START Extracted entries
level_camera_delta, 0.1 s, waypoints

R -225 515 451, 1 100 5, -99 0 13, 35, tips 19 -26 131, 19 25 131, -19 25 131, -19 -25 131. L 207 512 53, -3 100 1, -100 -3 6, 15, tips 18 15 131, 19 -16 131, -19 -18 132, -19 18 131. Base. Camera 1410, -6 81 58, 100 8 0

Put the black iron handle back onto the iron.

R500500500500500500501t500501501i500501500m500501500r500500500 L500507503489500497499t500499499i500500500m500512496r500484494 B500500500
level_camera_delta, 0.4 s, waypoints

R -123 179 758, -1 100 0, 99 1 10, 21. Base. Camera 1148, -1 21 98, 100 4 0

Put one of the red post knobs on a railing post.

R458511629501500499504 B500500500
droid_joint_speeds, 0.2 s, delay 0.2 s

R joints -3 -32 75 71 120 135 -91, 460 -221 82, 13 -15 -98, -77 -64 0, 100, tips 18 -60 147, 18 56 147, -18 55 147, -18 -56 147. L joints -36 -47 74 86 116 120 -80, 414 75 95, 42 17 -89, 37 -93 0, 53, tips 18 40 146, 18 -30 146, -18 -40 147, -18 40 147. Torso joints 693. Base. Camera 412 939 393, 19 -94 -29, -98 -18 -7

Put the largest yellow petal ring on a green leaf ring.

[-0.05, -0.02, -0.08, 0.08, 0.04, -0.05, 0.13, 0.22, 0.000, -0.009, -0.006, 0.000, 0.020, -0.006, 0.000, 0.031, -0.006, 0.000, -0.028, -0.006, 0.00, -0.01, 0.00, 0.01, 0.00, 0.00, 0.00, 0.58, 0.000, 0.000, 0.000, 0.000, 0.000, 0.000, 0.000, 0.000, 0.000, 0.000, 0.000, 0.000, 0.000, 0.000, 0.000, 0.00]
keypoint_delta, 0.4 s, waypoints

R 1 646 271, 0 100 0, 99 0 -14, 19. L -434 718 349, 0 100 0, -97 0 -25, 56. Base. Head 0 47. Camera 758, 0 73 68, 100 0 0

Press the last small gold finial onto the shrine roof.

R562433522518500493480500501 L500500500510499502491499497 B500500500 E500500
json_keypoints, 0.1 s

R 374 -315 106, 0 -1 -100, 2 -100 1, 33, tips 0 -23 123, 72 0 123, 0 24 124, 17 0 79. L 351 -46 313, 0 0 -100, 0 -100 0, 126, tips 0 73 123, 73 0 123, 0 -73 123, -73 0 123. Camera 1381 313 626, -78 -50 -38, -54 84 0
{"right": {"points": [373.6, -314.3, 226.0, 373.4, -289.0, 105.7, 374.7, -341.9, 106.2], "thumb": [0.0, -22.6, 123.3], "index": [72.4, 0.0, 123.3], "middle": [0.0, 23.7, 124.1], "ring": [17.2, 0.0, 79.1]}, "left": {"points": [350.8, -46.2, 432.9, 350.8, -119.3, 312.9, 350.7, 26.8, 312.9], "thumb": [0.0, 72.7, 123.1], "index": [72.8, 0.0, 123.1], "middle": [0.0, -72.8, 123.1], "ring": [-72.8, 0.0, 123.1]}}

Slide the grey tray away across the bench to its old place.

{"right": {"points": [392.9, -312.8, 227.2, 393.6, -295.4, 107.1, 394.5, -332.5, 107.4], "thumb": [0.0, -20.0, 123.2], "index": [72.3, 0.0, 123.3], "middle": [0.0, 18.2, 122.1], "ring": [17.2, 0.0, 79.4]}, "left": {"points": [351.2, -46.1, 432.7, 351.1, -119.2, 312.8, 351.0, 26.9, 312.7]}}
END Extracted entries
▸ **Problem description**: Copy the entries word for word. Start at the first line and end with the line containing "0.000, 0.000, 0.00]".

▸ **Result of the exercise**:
level_camera_delta, 0.1 s, waypoints

R -225 515 451, 1 100 5, -99 0 13, 35, tips 19 -26 131, 19 25 131, -19 25 131, -19 -25 131. L 207 512 53, -3 100 1, -100 -3 6, 15, tips 18 15 131, 19 -16 131, -19 -18 132, -19 18 131. Base. Camera 1410, -6 81 58, 100 8 0

Put the black iron handle back onto the iron.

R500500500500500500501t500501501i500501500m500501500r500500500 L500507503489500497499t500499499i500500500m500512496r500484494 B500500500
level_camera_delta, 0.4 s, waypoints

R -123 179 758, -1 100 0, 99 1 10, 21. Base. Camera 1148, -1 21 98, 100 4 0

Put one of the red post knobs on a railing post.

R458511629501500499504 B500500500
droid_joint_speeds, 0.2 s, delay 0.2 s

R joints -3 -32 75 71 120 135 -91, 460 -221 82, 13 -15 -98, -77 -64 0, 100, tips 18 -60 147, 18 56 147, -18 55 147, -18 -56 147. L joints -36 -47 74 86 116 120 -80, 414 75 95, 42 17 -89, 37 -93 0, 53, tips 18 40 146, 18 -30 146, -18 -40 147, -18 40 147. Torso joints 693. Base. Camera 412 939 393, 19 -94 -29, -98 -18 -7

Put the largest yellow petal ring on a green leaf ring.

[-0.05, -0.02, -0.08, 0.08, 0.04, -0.05, 0.13, 0.22, 0.000, -0.009, -0.006, 0.000, 0.020, -0.006, 0.000, 0.031, -0.006, 0.000, -0.028, -0.006, 0.00, -0.01, 0.00, 0.01, 0.00, 0.00, 0.00, 0.58, 0.000, 0.000, 0.000, 0.000, 0.000, 0.000, 0.000, 0.000, 0.000, 0.000, 0.000, 0.000, 0.000, 0.000, 0.000, 0.00]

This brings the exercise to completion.